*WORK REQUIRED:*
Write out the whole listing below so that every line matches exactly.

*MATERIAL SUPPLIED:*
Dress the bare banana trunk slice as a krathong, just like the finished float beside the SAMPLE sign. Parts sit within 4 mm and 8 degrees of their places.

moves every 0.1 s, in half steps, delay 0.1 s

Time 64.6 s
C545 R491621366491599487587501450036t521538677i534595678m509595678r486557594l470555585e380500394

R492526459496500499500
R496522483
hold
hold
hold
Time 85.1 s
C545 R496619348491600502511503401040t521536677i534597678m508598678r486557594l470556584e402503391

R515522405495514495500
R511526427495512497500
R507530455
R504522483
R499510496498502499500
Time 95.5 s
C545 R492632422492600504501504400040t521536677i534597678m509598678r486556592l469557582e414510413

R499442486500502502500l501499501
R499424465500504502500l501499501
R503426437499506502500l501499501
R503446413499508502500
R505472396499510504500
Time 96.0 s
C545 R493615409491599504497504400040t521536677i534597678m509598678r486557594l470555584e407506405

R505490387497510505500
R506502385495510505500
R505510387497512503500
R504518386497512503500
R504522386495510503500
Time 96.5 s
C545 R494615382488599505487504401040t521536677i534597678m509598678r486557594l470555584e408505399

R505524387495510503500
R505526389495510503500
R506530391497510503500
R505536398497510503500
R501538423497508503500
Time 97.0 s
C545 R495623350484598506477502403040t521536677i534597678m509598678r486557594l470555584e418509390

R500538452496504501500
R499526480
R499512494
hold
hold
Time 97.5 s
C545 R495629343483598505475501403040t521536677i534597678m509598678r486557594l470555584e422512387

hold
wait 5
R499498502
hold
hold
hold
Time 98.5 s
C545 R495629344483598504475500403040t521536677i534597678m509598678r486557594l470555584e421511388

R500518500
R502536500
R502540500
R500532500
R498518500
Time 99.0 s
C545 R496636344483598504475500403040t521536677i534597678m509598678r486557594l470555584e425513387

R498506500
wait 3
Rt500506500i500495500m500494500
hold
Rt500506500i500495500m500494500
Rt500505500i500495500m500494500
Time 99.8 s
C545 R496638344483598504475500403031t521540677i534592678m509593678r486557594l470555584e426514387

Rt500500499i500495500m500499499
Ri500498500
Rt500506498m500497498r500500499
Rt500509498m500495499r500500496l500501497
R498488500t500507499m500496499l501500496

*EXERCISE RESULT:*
Dress the bare banana trunk slice as a krathong, just like the finished float beside the SAMPLE sign. Parts sit within 4 mm and 8 degrees of their places.

moves every 0.1 s, in half steps, delay 0.1 s

Time 64.6 s
C545 R491621366491599487587501450036t521538677i534595678m509595678r486557594l470555585e380500394

R492526459496500499500
R496522483
hold
hold
hold
Time 85.1 s
C545 R496619348491600502511503401040t521536677i534597678m508598678r486557594l470556584e402503391

R515522405495514495500
R511526427495512497500
R507530455
R504522483
R499510496498502499500
Time 95.5 s
C545 R492632422492600504501504400040t521536677i534597678m509598678r486556592l469557582e414510413

R499442486500502502500l501499501
R499424465500504502500l501499501
R503426437499506502500l501499501
R503446413499508502500
R505472396499510504500
Time 96.0 s
C545 R493615409491599504497504400040t521536677i534597678m509598678r486557594l470555584e407506405

R505490387497510505500
R506502385495510505500
R505510387497512503500
R504518386497512503500
R504522386495510503500
Time 96.5 s
C545 R494615382488599505487504401040t521536677i534597678m509598678r486557594l470555584e408505399

R505524387495510503500
R505526389495510503500
R506530391497510503500
R505536398497510503500
R501538423497508503500
Time 97.0 s
C545 R495623350484598506477502403040t521536677i534597678m509598678r486557594l470555584e418509390

R500538452496504501500
R499526480
R499512494
hold
hold
Time 97.5 s
C545 R495629343483598505475501403040t521536677i534597678m509598678r486557594l470555584e422512387

hold
wait 5
R499498502
hold
hold
hold
Time 98.5 s
C545 R495629344483598504475500403040t521536677i534597678m509598678r486557594l470555584e421511388

R500518500
R502536500
R502540500
R500532500
R498518500
Time 99.0 s
C545 R496636344483598504475500403040t521536677i534597678m509598678r486557594l470555584e425513387

R498506500
wait 3
Rt500506500i500495500m500494500
hold
Rt500506500i500495500m500494500
Rt500505500i500495500m500494500
Time 99.8 s
C545 R496638344483598504475500403031t521540677i534592678m509593678r486557594l470555584e426514387

Rt500500499i500495500m500499499
Ri500498500
Rt500506498m500497498r500500499
Rt500509498m500495499r500500496l500501497
R498488500t500507499m500496499l501500496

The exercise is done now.